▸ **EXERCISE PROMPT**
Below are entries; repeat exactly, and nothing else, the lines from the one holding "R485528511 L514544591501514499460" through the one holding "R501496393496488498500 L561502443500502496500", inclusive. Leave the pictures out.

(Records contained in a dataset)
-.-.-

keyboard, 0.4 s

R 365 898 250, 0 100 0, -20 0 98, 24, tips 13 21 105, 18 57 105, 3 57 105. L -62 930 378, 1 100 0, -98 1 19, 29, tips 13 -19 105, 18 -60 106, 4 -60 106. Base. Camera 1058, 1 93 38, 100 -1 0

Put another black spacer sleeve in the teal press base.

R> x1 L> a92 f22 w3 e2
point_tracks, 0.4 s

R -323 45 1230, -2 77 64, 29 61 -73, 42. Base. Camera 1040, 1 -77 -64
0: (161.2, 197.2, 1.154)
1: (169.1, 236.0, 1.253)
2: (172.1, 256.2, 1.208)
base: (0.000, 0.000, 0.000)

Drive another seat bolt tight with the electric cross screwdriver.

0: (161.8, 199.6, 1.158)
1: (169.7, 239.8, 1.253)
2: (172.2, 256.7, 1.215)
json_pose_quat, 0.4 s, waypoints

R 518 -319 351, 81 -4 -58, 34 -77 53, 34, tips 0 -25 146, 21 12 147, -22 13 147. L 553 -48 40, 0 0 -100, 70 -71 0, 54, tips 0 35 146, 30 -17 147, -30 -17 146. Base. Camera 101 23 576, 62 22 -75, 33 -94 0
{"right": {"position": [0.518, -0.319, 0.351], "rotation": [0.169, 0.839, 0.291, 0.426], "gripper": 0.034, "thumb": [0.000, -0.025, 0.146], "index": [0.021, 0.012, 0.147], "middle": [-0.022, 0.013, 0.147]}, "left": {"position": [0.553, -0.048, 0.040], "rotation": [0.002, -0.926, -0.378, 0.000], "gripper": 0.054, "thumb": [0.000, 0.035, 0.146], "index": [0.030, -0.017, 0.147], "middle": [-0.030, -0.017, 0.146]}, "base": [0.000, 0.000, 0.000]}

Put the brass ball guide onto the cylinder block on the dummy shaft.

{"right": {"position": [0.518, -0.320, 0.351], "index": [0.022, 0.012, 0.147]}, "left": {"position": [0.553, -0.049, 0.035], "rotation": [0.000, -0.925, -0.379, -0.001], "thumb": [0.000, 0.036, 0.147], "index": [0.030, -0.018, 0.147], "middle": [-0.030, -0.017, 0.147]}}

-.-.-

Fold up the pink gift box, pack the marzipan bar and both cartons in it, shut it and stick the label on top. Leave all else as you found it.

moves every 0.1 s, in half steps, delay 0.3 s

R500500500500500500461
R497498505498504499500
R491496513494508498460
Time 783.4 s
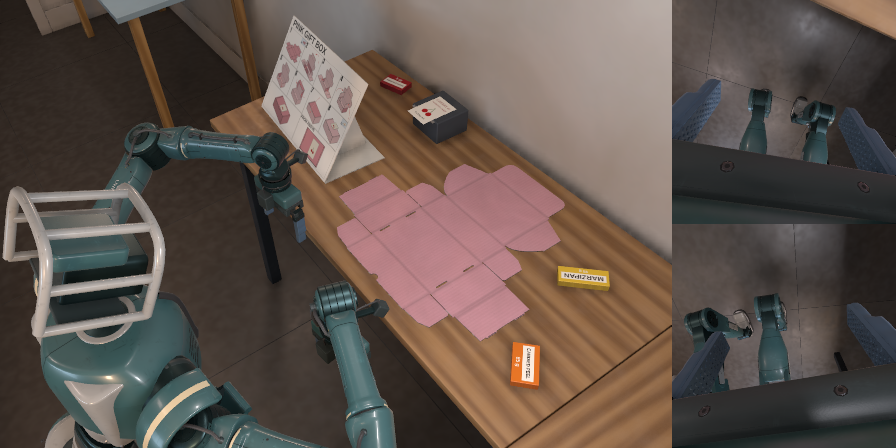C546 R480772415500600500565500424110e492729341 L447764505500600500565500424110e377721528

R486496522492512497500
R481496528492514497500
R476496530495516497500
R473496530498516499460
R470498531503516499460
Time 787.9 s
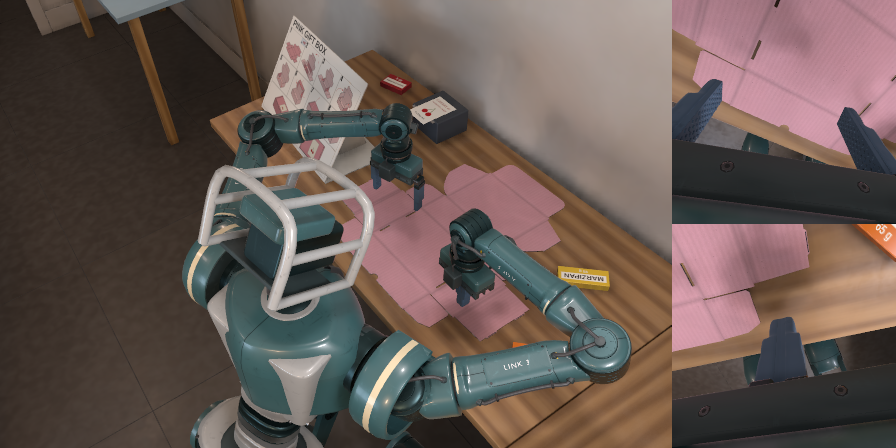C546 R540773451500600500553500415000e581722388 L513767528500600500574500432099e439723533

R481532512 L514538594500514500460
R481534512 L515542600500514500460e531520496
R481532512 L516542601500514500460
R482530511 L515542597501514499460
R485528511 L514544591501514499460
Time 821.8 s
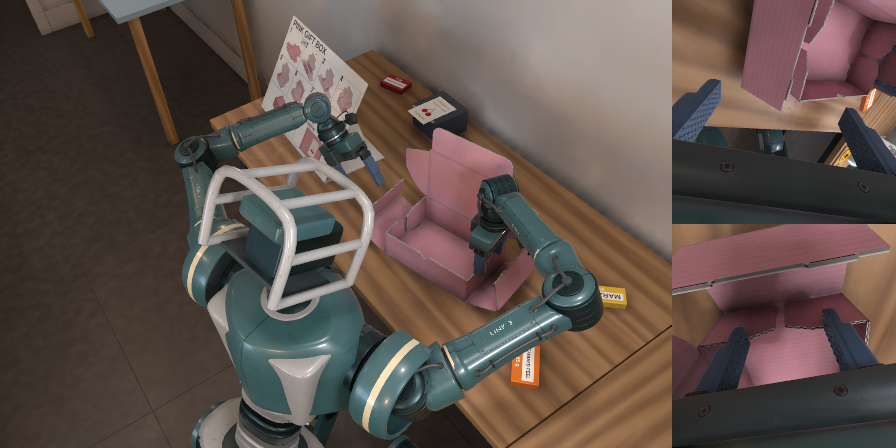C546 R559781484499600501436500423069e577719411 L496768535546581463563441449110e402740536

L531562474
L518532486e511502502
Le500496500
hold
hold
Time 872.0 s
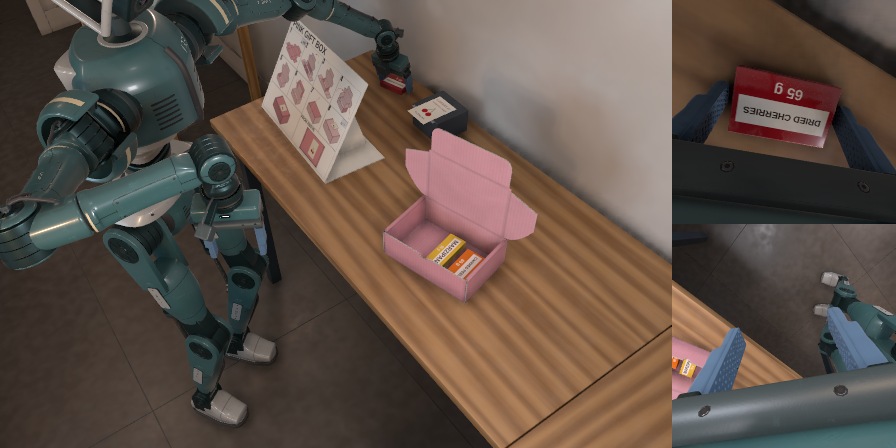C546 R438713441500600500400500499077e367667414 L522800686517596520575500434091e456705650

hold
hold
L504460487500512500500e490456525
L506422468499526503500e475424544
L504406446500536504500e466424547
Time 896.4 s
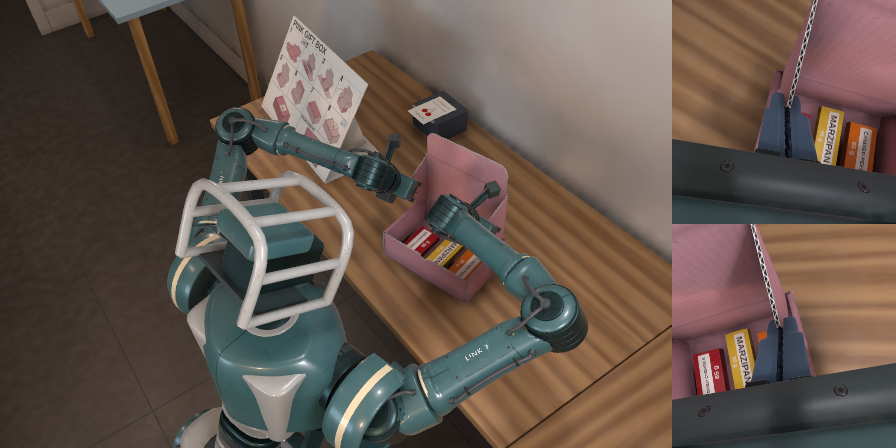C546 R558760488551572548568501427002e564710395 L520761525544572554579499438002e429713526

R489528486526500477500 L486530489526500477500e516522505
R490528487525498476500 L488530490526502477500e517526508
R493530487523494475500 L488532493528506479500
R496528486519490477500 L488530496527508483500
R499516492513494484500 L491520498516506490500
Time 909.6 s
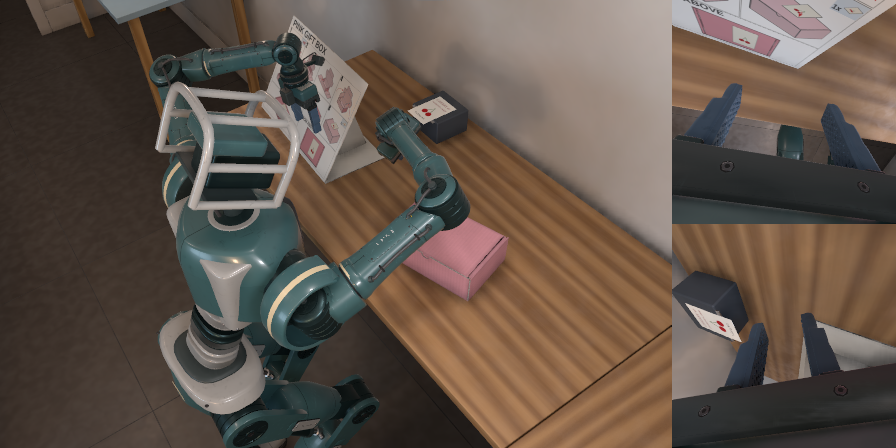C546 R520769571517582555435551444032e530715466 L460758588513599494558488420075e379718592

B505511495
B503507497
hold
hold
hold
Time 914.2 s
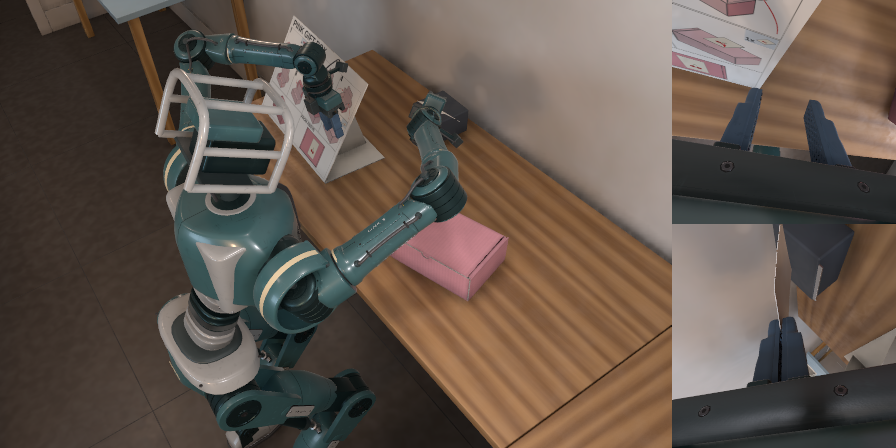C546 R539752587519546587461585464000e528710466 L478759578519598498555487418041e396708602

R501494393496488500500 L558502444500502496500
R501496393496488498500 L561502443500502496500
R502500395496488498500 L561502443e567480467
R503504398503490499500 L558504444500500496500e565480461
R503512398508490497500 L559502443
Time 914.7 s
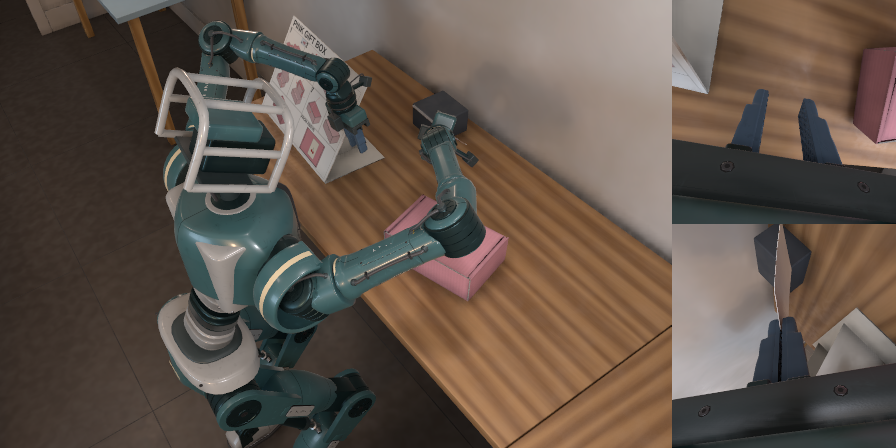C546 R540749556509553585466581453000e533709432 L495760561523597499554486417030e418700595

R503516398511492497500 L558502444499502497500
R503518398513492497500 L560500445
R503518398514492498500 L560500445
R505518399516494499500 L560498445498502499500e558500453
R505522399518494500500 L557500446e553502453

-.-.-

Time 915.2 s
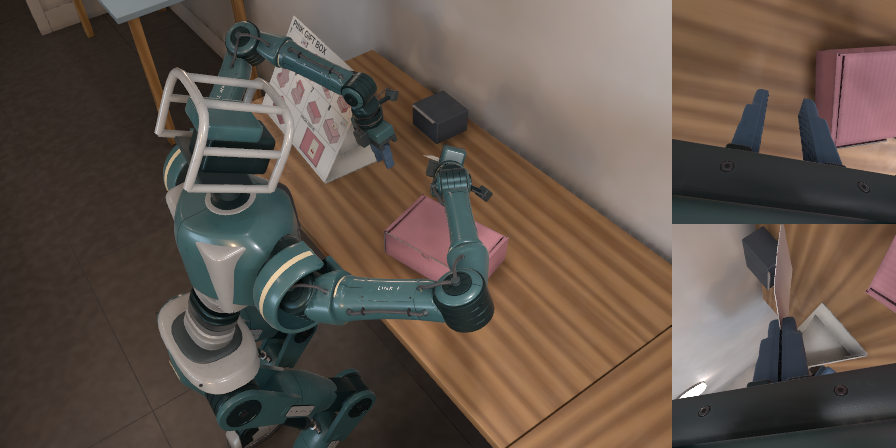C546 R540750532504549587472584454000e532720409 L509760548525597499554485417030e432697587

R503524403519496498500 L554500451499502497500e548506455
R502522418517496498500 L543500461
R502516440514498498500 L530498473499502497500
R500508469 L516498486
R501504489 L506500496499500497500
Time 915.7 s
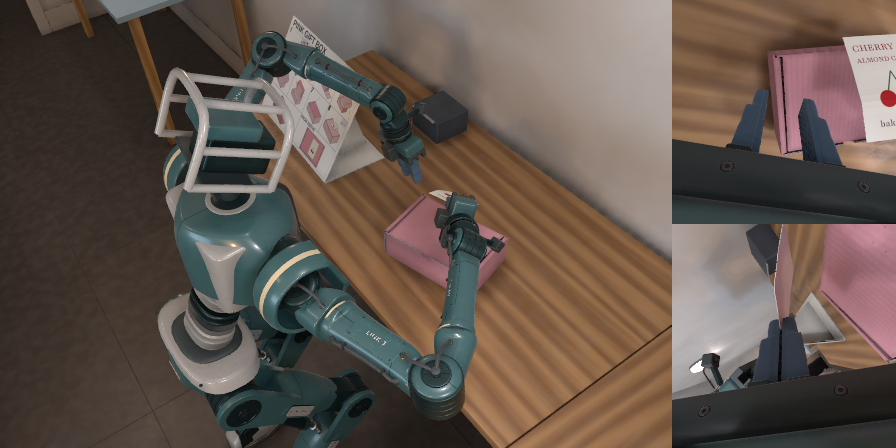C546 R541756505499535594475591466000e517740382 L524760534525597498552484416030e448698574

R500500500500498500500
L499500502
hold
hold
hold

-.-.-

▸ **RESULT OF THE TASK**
R485528511 L514544591501514499460
Time 821.8 s
C546 R559781484499600501436500423069e577719411 L496768535546581463563441449110e402740536

L531562474
L518532486e511502502
Le500496500
hold
hold
Time 872.0 s
C546 R438713441500600500400500499077e367667414 L522800686517596520575500434091e456705650

hold
hold
L504460487500512500500e490456525
L506422468499526503500e475424544
L504406446500536504500e466424547
Time 896.4 s
C546 R558760488551572548568501427002e564710395 L520761525544572554579499438002e429713526

R489528486526500477500 L486530489526500477500e516522505
R490528487525498476500 L488530490526502477500e517526508
R493530487523494475500 L488532493528506479500
R496528486519490477500 L488530496527508483500
R499516492513494484500 L491520498516506490500
Time 909.6 s
C546 R520769571517582555435551444032e530715466 L460758588513599494558488420075e379718592

B505511495
B503507497
hold
hold
hold
Time 914.2 s
C546 R539752587519546587461585464000e528710466 L478759578519598498555487418041e396708602

R501494393496488500500 L558502444500502496500
R501496393496488498500 L561502443500502496500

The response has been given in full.